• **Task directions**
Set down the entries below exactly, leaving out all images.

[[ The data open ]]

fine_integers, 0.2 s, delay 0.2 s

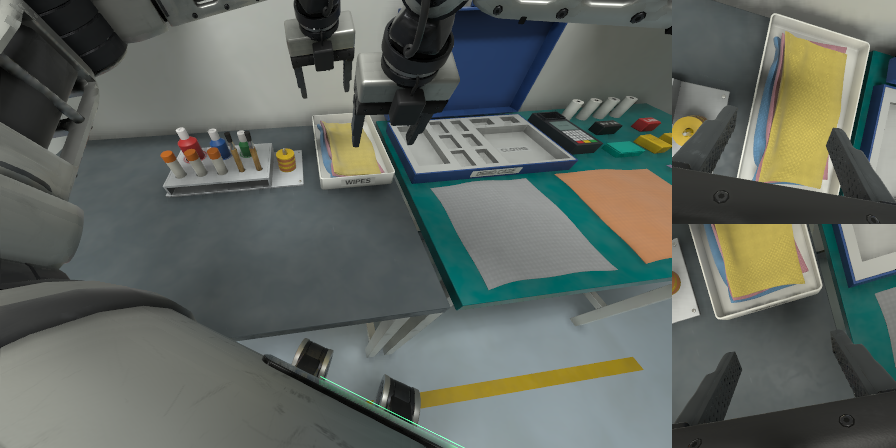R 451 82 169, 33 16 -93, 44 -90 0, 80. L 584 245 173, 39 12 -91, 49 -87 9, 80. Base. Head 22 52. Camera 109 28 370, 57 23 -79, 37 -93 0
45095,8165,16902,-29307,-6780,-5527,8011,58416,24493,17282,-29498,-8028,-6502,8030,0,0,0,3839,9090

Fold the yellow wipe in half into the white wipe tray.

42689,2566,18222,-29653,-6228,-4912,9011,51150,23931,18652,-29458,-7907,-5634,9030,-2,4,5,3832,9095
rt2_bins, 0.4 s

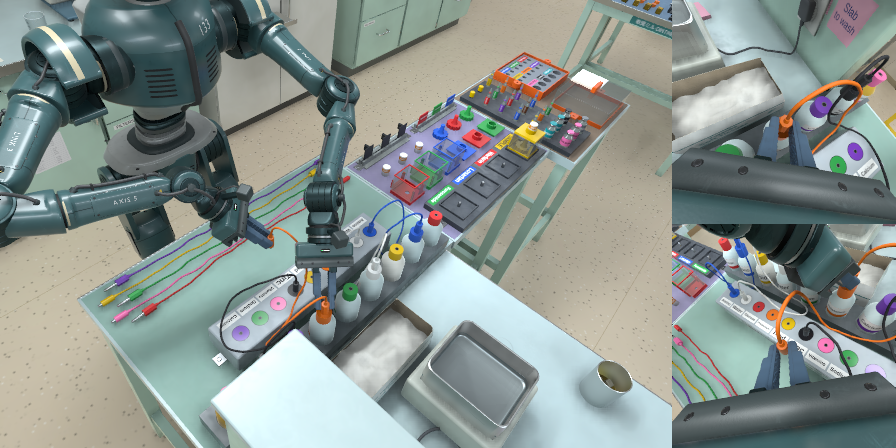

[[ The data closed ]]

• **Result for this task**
fine_integers, 0.2 s, delay 0.2 s

R 451 82 169, 33 16 -93, 44 -90 0, 80. L 584 245 173, 39 12 -91, 49 -87 9, 80. Base. Head 22 52. Camera 109 28 370, 57 23 -79, 37 -93 0
45095,8165,16902,-29307,-6780,-5527,8011,58416,24493,17282,-29498,-8028,-6502,8030,0,0,0,3839,9090

Fold the yellow wipe in half into the white wipe tray.

42689,2566,18222,-29653,-6228,-4912,9011,51150,23931,18652,-29458,-7907,-5634,9030,-2,4,5,3832,9095
rt2_bins, 0.4 s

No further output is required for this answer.